◆5万トン受け入れ復興支援
九州電力は16日、7月の九州北部豪雨で発生した流木の受け入れを19日から開始すると発表した。苓北発電所(石炭、70万キロワット×2基)に丸太の状態で搬入し、所内でチップに加工。石炭と混ぜて発電用燃料として利用する。2019年3月までに最大5万トンを受け入れる計画だ。16日に丸太を苓北発電所に輸送する最初の船が出港した。苓北発電所の上枡正則所長は「(流木の受け入れは)ゼロからのスタートだった」と話しつつ、計画通り混焼を進めていく考えを示した。九州電力が発電用燃料の一部として流木を受け入れるのは初めて。今後も九州電力はグループ一体で九州北部豪雨被災地域の復興に尽力する考えだ。
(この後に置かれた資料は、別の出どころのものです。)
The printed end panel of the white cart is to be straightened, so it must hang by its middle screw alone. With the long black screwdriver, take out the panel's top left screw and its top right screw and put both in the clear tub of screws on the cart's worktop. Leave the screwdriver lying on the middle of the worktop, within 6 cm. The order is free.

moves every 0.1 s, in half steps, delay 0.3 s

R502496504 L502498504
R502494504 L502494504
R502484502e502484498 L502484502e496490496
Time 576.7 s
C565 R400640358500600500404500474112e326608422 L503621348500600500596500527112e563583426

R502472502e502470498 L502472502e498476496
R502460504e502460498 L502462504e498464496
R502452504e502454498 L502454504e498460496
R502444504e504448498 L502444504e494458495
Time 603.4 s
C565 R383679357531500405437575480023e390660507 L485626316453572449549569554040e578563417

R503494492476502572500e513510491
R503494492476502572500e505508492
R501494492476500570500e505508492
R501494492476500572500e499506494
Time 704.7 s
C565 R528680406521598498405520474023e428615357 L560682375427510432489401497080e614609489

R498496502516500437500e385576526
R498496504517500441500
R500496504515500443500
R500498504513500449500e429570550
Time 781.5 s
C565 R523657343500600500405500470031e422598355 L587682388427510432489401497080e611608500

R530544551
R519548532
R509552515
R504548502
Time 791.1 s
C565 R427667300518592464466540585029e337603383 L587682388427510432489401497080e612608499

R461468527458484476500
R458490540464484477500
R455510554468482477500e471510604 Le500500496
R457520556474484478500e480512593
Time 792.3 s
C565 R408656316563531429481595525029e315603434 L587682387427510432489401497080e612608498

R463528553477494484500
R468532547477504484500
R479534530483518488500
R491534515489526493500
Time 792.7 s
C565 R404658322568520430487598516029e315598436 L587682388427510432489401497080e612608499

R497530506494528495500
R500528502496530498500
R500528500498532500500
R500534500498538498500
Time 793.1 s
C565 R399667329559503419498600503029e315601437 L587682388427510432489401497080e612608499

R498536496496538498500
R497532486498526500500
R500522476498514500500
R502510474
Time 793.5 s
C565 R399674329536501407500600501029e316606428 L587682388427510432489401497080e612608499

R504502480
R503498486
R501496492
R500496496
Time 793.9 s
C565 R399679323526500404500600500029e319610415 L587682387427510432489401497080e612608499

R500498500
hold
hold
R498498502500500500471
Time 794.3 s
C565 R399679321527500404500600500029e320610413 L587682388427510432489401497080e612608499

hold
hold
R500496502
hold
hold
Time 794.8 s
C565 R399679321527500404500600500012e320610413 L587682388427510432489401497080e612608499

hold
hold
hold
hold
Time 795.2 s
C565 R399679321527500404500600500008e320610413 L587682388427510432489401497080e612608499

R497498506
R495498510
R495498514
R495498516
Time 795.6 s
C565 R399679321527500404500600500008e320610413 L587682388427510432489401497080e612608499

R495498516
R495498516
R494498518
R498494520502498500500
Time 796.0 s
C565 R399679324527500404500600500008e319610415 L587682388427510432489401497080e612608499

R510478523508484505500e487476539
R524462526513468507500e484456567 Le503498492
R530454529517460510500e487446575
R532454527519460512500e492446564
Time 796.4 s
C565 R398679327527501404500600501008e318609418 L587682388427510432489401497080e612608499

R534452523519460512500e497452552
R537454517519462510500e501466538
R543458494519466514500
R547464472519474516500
九州電力は福岡県産業廃棄物協会と丸太購入について合意し、最大5万トンを受け入れる予定で、近く正式に契約する。今月19日から19年3月まで受け入れを行う。
福岡県の推計によると、7月の九州北部豪雨で20万5千トンの流木が発生した。大量の流木の存在は、復旧・復興の妨げとなっており、福岡県は19年3月末を目標に処理を完了すべく調整を進めていた。
回収した流木は矢部川浄化センター(福岡県筑後市)の2次仮置き場に集約する。福岡県産業廃棄物協会は、流木を破砕機にかけやすい状態に処理。根株の除去や表皮を取り除くなどした丸太を長洲港(熊本県長洲町)まで運んだ後、苓北発電所まで海上輸送する。
九州電力は、発電所に受け入れた丸太を構内貯木場に保管。導入した破砕機で直径4〜5センチメートルのチップに加工し、石炭と混焼する。
九州電力の瓜生道明社長は7月末の会見で、被災地の復興支援の一環として、流木を発電用燃料の一部として苓北発電所に受け入れる考えを表明。福岡県と調整が進んでいた。当初は流木をチップ化して苓北発電所に搬入する手法も検討されたが、木質チップよりも丸太を海上輸送する方が輸送効率が高いと判断した。
苓北発電所は現在、天草地域森林組合から木質チップを年間約5千トン受け入れており、こうしたことを踏まえて流木の受け入れ量を決定した。
福岡県は11日、福岡県東峰村の1次仮置き場から2次仮置き場へ流木の運搬を始めた。当面、2次仮置き場からの搬出は九州電力へのものが中心になる。福岡県は九州電力のほか、バイオマス発電所やセメント工場、県内市町村の焼却施設などに搬出する計画だ。